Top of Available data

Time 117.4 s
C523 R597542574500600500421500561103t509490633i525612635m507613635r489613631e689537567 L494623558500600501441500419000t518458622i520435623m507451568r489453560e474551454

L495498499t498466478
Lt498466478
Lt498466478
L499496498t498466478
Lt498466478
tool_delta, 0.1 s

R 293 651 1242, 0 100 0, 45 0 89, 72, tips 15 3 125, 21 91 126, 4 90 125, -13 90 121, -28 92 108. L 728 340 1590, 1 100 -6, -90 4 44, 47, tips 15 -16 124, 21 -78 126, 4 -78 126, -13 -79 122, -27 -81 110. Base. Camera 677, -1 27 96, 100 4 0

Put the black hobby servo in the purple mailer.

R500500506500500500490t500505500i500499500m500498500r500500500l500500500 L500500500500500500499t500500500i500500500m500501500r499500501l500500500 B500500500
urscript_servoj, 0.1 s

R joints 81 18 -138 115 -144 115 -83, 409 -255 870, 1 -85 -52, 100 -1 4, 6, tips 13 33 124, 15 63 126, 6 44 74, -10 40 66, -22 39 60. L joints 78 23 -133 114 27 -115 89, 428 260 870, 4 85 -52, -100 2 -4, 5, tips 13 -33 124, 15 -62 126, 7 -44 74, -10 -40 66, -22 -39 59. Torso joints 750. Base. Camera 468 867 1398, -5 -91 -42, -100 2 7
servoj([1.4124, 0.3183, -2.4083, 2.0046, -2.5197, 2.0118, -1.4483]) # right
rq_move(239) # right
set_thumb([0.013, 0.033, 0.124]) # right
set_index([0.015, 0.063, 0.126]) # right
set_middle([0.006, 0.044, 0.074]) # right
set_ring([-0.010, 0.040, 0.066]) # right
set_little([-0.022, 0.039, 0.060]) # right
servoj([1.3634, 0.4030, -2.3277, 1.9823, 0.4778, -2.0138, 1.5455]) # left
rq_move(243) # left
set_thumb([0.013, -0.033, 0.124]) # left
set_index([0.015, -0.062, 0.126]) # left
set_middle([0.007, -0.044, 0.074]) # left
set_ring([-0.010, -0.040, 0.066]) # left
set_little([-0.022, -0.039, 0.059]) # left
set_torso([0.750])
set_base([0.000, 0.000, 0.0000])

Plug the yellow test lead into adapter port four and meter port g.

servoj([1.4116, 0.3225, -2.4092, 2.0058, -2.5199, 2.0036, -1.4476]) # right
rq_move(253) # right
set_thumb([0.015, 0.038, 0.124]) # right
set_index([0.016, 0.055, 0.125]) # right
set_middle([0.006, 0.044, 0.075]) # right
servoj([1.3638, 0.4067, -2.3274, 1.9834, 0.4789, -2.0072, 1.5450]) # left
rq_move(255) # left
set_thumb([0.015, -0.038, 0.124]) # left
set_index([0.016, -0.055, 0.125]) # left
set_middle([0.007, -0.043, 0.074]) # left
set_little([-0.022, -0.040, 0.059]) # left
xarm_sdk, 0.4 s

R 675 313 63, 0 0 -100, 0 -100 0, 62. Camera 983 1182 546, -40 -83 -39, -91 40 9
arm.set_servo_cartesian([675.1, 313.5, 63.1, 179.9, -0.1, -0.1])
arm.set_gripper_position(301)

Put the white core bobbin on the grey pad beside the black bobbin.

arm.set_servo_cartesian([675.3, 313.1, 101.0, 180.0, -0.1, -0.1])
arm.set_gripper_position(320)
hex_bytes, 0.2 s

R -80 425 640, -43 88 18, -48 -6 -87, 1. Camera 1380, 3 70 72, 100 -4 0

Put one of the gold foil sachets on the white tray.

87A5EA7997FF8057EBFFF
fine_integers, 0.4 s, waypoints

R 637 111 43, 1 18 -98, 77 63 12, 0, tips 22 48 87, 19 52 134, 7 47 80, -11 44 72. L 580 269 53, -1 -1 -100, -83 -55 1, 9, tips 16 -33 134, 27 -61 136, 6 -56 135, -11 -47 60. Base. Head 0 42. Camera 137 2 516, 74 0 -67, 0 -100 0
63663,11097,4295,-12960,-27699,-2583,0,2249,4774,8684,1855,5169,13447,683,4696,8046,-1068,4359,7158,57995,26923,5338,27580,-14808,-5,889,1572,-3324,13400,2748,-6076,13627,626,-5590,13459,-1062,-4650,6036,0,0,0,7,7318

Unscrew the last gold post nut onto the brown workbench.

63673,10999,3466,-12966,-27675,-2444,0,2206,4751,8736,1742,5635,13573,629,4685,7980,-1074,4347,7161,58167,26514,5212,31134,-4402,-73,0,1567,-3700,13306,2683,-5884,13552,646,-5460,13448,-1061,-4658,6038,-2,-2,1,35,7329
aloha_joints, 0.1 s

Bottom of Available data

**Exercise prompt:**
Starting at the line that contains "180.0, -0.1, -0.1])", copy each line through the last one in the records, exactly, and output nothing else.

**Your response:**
arm.set_servo_cartesian([675.3, 313.1, 101.0, 180.0, -0.1, -0.1])
arm.set_gripper_position(320)
hex_bytes, 0.2 s

R -80 425 640, -43 88 18, -48 -6 -87, 1. Camera 1380, 3 70 72, 100 -4 0

Put one of the gold foil sachets on the white tray.

87A5EA7997FF8057EBFFF
fine_integers, 0.4 s, waypoints

R 637 111 43, 1 18 -98, 77 63 12, 0, tips 22 48 87, 19 52 134, 7 47 80, -11 44 72. L 580 269 53, -1 -1 -100, -83 -55 1, 9, tips 16 -33 134, 27 -61 136, 6 -56 135, -11 -47 60. Base. Head 0 42. Camera 137 2 516, 74 0 -67, 0 -100 0
63663,11097,4295,-12960,-27699,-2583,0,2249,4774,8684,1855,5169,13447,683,4696,8046,-1068,4359,7158,57995,26923,5338,27580,-14808,-5,889,1572,-3324,13400,2748,-6076,13627,626,-5590,13459,-1062,-4650,6036,0,0,0,7,7318

Unscrew the last gold post nut onto the brown workbench.

63673,10999,3466,-12966,-27675,-2444,0,2206,4751,8736,1742,5635,13573,629,4685,7980,-1074,4347,7161,58167,26514,5212,31134,-4402,-73,0,1567,-3700,13306,2683,-5884,13552,646,-5460,13448,-1061,-4658,6038,-2,-2,1,35,7329
aloha_joints, 0.1 s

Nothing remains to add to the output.